Kleinst- und Minidrohnen spielen auf dem Gefechtsfeld der Zukunft eine wichtige Rolle. Momentan haben Streitkräfte aber nur wenige Möglichkeiten, sie wirkungsvoll zu bekämpfen – das Bundesheer setzt dabei auf sein Element ELDRO.
Drohnen sind so etwas wie die Luftwaffe des kleinen Mannes. Sie sind relativ billig, für jedermann im Handel erhältlich und in ihrer Wirkung wahre Alleskönner: Die Kleinst- und Mini-Fluggeräte können Flugzeuge zum Absturz bringen und den Flugbetrieb ganzer Airports lahmlegen. Sie können aber auch Truppen aufklären und bekämpfen, Konvois verfolgen, Sprengmittel abwerfen, kritische Infrastrukturen gefährden oder im Kamikaze-Stil direkt in feindliche Stellungen steuern. Das Problem dabei: Aufgrund ihrer Größe und ihrer geringen Flughöhe sind die Systeme für Verteidiger nur schwer zu orten und dadurch erst spät oder gar nicht zu bekämpfen. Zudem ist ihre Beschaffung auch für kleine Rebellengruppen leicht finanzierbar, ihr Einsatz erfordert nur wenig Know-how und sie machen Angriffe weit über den eigentlichen Wirkungsbereich hinaus möglich.

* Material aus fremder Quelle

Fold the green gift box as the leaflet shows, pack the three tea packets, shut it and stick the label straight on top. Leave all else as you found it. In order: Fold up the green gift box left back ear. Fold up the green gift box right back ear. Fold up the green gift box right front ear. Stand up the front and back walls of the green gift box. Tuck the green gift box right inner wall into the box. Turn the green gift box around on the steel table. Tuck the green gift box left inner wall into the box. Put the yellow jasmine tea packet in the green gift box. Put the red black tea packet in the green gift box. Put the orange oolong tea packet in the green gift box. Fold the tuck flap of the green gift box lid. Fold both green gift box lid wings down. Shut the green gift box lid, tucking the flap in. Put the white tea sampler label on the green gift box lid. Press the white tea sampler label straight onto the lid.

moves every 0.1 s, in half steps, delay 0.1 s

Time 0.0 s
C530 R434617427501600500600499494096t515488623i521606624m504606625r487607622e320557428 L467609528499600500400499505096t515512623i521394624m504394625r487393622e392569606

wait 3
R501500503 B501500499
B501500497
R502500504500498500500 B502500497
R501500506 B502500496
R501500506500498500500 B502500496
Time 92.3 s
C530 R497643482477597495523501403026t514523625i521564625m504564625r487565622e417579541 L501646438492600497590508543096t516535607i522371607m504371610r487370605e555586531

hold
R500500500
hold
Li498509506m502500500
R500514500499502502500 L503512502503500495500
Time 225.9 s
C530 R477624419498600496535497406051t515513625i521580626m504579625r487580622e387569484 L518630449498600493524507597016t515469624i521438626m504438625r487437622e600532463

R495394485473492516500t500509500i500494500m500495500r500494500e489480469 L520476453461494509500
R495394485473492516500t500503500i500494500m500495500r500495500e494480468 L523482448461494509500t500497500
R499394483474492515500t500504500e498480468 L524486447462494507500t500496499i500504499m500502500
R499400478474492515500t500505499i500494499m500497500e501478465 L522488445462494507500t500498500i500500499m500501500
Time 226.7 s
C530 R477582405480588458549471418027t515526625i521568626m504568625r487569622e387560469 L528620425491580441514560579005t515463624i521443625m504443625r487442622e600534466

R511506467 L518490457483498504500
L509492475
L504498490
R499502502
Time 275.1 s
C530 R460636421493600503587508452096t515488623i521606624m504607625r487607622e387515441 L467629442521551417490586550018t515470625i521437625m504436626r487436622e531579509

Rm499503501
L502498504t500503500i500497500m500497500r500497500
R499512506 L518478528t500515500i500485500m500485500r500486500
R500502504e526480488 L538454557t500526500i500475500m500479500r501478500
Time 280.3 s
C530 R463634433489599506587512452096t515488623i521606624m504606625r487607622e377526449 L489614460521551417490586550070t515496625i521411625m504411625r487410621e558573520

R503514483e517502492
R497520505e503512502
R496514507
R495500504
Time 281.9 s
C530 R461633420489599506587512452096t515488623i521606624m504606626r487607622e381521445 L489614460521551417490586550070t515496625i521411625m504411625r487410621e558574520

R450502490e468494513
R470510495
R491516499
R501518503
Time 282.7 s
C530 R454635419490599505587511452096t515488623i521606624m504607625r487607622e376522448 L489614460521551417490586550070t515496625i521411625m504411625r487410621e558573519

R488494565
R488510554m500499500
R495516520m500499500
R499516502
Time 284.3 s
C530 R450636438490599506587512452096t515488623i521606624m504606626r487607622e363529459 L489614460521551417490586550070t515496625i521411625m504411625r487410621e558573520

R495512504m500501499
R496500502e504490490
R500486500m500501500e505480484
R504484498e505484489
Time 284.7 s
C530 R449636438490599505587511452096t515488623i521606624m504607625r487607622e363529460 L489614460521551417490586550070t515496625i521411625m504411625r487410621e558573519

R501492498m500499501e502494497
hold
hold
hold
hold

Streitkräfte drohen damit zumindest in einem Teilbereich ihre Lufthoheit einzubüßen, wie Frank Sauer, Dozent an der Universität der Bundeswehr in München, kürzlich in einem Gespräch mit dem NDR erklärte. Im Nahen Osten gelinge es Kämpfern des Islamischen Staats immer wieder, mit simplen Baumarkt-Helikoptern Luftangriffe durchzuführen, indem sie kleine Granaten aus der Luft auf Stellungen und Fahrzeuge werfen. Auch in Afghanistan, im syrischen Bürgerkrieg, zuletzt im Konflikt zwischen Armenien und Aserbaidschan und bei vielen anderen Gemengelagen sorgen Drohnen für veränderte Lagebilder und neue Bedrohungsszenarien. Schiitische Huthi-Rebellen beispielsweise führten mit Drohnen schon mehrmals Attacken auf Flughäfen, Städte und sogar Ölfelder und Ölverarbeitungsanlagen in Saudi-Arabien durch und selbst westliche Gefängnisse, Atomkraftwerke und Flughäfen sind vor den kleinen Fluggeräten nicht sicher. Immer wieder gibt es auch hierzulande Versuche, Gefängnisinsassen mithilfe von Drohnen mit illegalen Geräten oder Substanzen aus der Luft zu versorgen und unmittelbar vor Weihnachten 2018 musste der Flughafen London Gatwick wegen Drohnenalarms seinen Betrieb einstellen und blieb für mehrere Tage lahmgelegt. Tausende Flüge fielen aus, Hunderttausende Passagiere waren betroffen, der wirtschaftliche Schaden wurde auf mehr als 50 Millionen Euro geschätzt.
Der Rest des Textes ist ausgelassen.